2021-07-05 17:23:10,845	WARNING deprecation.py:33 -- DeprecationWarning: `compute_action` has been deprecated. Use `compute_single_action` instead. This will raise an error in the future!
Traceback (most recent call last):
  File "trajectory_view_api.py", line 115, in <module>
    action, state, logits = agent.compute_action(obs, state)
  File "/opt/conda/lib/python3.8/site-packages/ray/rllib/agents/trainer.py", line 1005, in compute_action
    return self.compute_single_action(*args, **kwargs)
  File "/opt/conda/lib/python3.8/site-packages/ray/rllib/agents/trainer.py", line 986, in compute_single_action
    result = self.get_policy(policy_id).compute_single_action(
  File "/opt/conda/lib/python3.8/site-packages/ray/rllib/policy/policy.py", line 224, in compute_single_action
    out = self.compute_actions(
  File "/opt/conda/lib/python3.8/site-packages/ray/rllib/policy/torch_policy.py", line 239, in compute_actions
    return self._compute_action_helper(input_dict, state_batches,
  File "/opt/conda/lib/python3.8/site-packages/ray/rllib/utils/threading.py", line 21, in wrapper
    return func(self, *a, **k)
  File "/opt/conda/lib/python3.8/site-packages/ray/rllib/policy/torch_policy.py", line 326, in _compute_action_helper
    dist_inputs, state_out = self.model(input_dict, state_batches,
  File "/opt/conda/lib/python3.8/site-packages/ray/rllib/models/modelv2.py", line 230, in __call__
    res = self.forward(restored, state or [], seq_lens)
  File "/opt/conda/lib/python3.8/site-packages/ray/rllib/examples/models/trajectory_view_utilizing_models.py", line 119, in forward
    obs = input_dict["prev_n_obs"]
  File "/opt/conda/lib/python3.8/site-packages/ray/rllib/policy/sample_batch.py", line 500, in __getitem__
    value = dict.__getitem__(self, key)
KeyError: 'prev_n_obs'

and adding this:

    checkpoint_path = checkpoints[0][0]
    agent = agents.ppo.PPOTrainer(config, env="stateless_cartpole")
    agent.restore(checkpoint_path)

    env = StatelessCartPole()

    policy = agent.get_policy()
    # run until episode ends
    for _ in range(10):
        episode_reward = 0
        reward = 0.
        action = 0
        done = False
        obs = env.reset()
        state=np.zeros(2*256, np.float32).reshape(2,256)
        actions=np.zeros(16, np.float32).reshape(1,16)
        rewards=np.zeros(16, np.float32).reshape(1,16)

        # state=None
        while not done:
            action, state, logits = policy.compute_actions(obs, state, prev_action_batch=actions, prev_reward_batch=rewards)
            obs, reward, done, info = env.step(action)
            episode_reward += reward

        print("reward: {}".format(episode_reward))
        env.render()

fails with the following error:

2021-07-05 17:27:56,257	INFO trainable.py:390 -- Current state after restoring: {'_iteration': 10, '_timesteps_total': None, '_time_total': 30.673815488815308, '_episodes_total': 1226}
/opt/conda/lib/python3.8/site-packages/gym/logger.py:30: UserWarning: WARN: Box bound precision lowered by casting to float32
  warnings.warn(colorize('%s: %s'%('WARN', msg % args), 'yellow'))
Traceback (most recent call last):
  File "trajectory_view_api.py", line 135, in <module>
    action, state, logits = policy.compute_actions(obs, state, prev_action_batch=actions, prev_reward_batch=rewards)
  File "/opt/conda/lib/python3.8/site-packages/ray/rllib/policy/torch_policy.py", line 237, in compute_actions
    for s in (state_batches or [])
ValueError: The truth value of an array with more than one element is ambiguous.
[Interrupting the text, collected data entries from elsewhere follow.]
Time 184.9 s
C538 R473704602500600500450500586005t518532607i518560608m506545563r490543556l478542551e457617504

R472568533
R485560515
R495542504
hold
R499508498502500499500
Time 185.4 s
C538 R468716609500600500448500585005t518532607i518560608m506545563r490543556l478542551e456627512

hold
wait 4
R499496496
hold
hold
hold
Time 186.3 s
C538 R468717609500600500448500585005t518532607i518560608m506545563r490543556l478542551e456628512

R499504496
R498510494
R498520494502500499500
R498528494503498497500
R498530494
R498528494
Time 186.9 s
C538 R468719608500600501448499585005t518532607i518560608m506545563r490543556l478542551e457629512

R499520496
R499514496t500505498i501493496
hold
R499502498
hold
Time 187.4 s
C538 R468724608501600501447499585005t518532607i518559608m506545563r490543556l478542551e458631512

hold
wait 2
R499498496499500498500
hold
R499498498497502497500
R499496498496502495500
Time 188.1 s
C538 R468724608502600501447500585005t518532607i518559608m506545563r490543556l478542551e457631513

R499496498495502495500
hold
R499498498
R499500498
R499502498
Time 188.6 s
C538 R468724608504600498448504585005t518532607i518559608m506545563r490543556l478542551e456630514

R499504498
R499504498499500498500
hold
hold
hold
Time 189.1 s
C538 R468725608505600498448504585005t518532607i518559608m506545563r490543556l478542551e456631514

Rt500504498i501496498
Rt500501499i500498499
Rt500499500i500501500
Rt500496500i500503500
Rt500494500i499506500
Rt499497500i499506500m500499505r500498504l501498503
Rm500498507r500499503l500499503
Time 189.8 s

Use a.any() or a.all()
Exception ignored in: <function ActorHandle.__del__ at 0x7fcb8a0d3790>
Traceback (most recent call last):
  File "/opt/conda/lib/python3.8/site-packages/ray/actor.py", line 834, in __del__

Is there any further documentation on how manually replay a trained policy after tune.run with the use of Trajectory API?
I can’t make it working.

1 Like

@mg64ve did you get any idea on how to do this. If not I have also opened a new issue on the github repository. [Bug] Compute_action for Trajectory view API · Issue #18777 · ray-project/ray (github.com)

@sven1977 could you please help and tell us how to implement this.

Hi @kapilPython , no I haven’t figured out how to fix it. I am also interested if anyone can help us. Please let me know if you get a reply in github. Thanks.

@ericl do you have any idea how to do this?

For a hacky solution people could use

agent.get_policy().compute_actions_from_input_dict({"obs": np.array([obs]), "prev_n_obs": np.expand_dims(np.stack([obs for _ in range(16)]), axis=0), "prev_n_actions": np.expand_dims(np.stack([0 for _ in range(16)]), axis=0), "prev_n_rewards": np.expand_dims(np.stack([1.0 for _ in range(16)]), axis=0)})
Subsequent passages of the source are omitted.